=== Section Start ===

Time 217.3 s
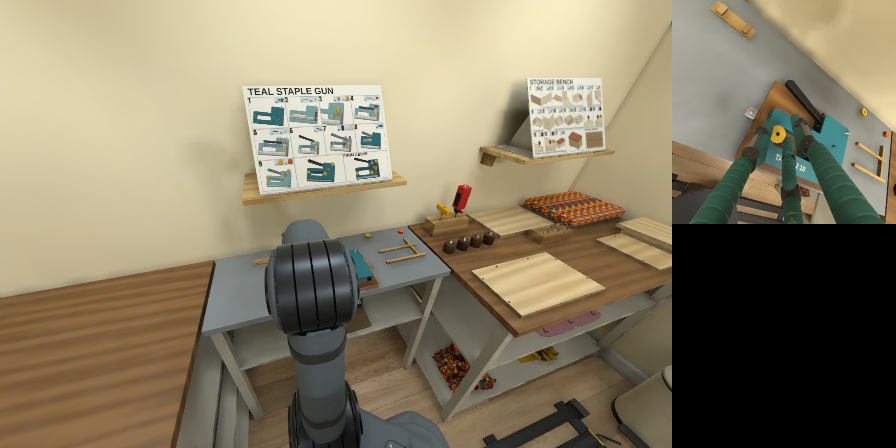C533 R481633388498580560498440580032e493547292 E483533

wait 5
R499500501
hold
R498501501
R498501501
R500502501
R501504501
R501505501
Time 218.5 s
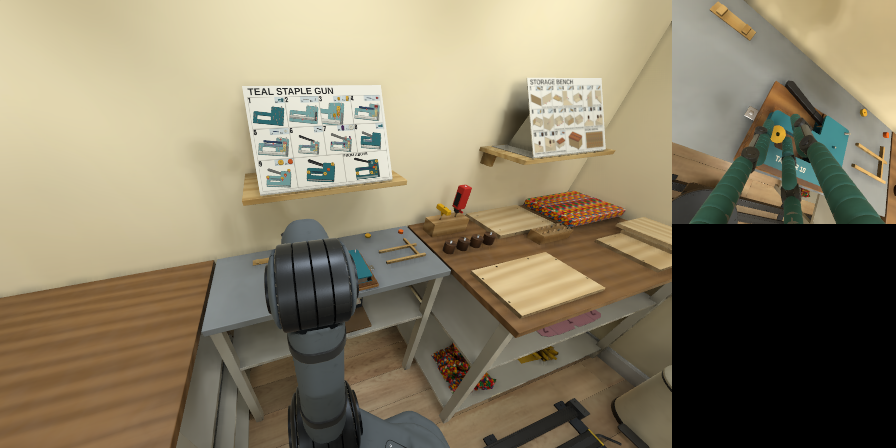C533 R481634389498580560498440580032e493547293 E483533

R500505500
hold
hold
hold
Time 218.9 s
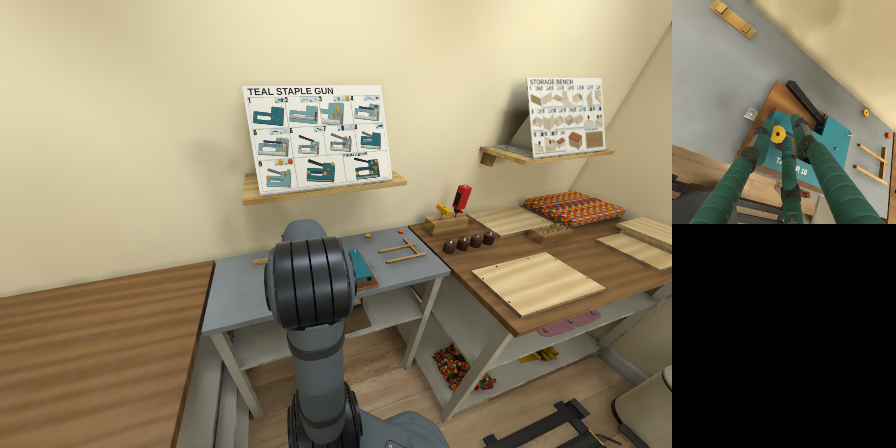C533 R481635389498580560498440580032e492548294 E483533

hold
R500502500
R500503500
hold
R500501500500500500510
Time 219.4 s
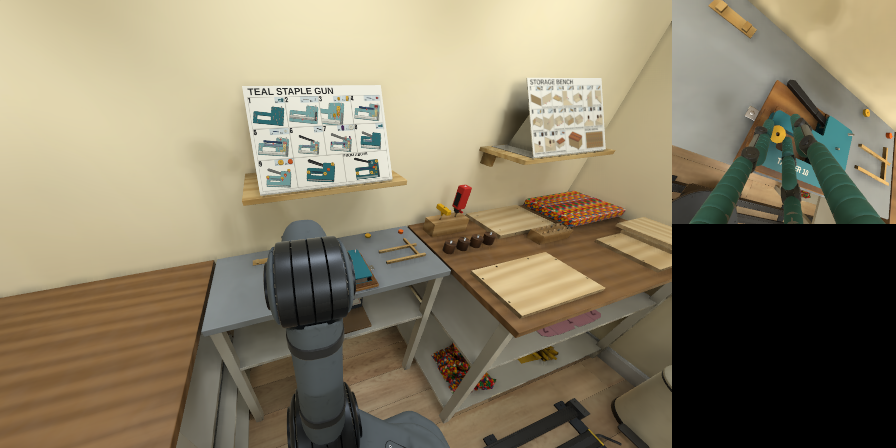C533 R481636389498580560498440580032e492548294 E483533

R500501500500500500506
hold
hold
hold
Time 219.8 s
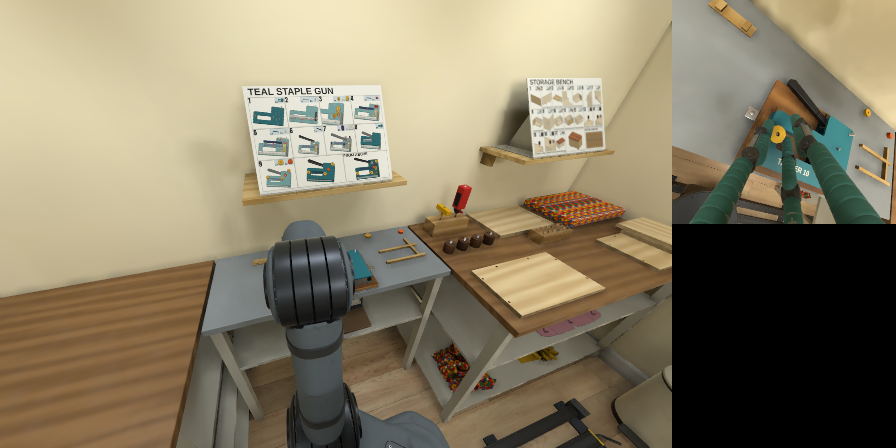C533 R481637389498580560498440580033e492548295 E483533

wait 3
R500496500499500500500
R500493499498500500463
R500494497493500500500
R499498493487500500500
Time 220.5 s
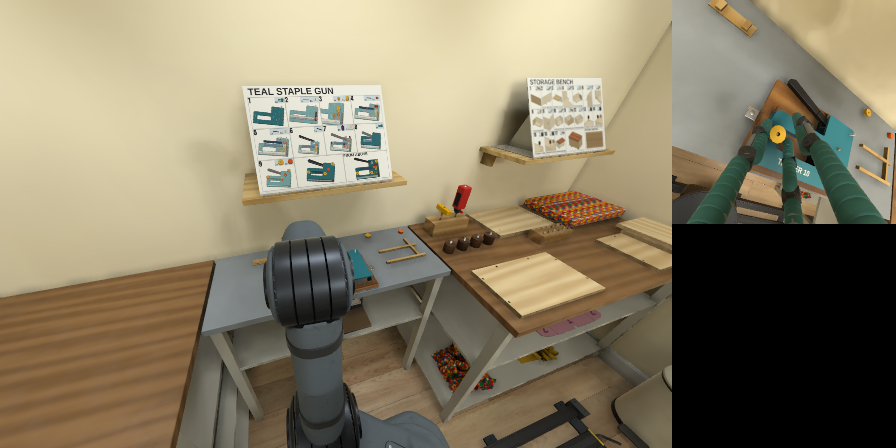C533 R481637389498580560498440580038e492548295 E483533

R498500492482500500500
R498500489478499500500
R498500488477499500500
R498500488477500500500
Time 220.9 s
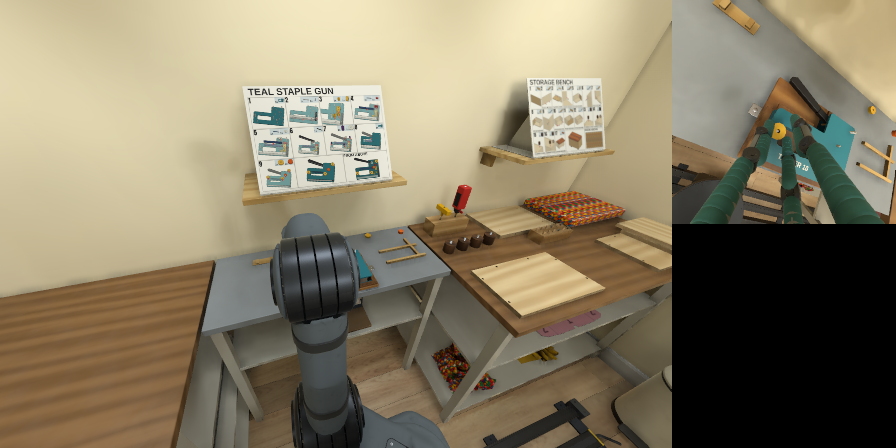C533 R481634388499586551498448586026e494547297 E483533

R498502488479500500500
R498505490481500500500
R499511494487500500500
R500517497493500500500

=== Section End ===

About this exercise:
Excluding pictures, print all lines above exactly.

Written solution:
Time 217.3 s
C533 R481633388498580560498440580032e493547292 E483533

wait 5
R499500501
hold
R498501501
R498501501
R500502501
R501504501
R501505501
Time 218.5 s
C533 R481634389498580560498440580032e493547293 E483533

R500505500
hold
hold
hold
Time 218.9 s
C533 R481635389498580560498440580032e492548294 E483533

hold
R500502500
R500503500
hold
R500501500500500500510
Time 219.4 s
C533 R481636389498580560498440580032e492548294 E483533

R500501500500500500506
hold
hold
hold
Time 219.8 s
C533 R481637389498580560498440580033e492548295 E483533

wait 3
R500496500499500500500
R500493499498500500463
R500494497493500500500
R499498493487500500500
Time 220.5 s
C533 R481637389498580560498440580038e492548295 E483533

R498500492482500500500
R498500489478499500500
R498500488477499500500
R498500488477500500500
Time 220.9 s
C533 R481634388499586551498448586026e494547297 E483533

R498502488479500500500
R498505490481500500500
R499511494487500500500
R500517497493500500500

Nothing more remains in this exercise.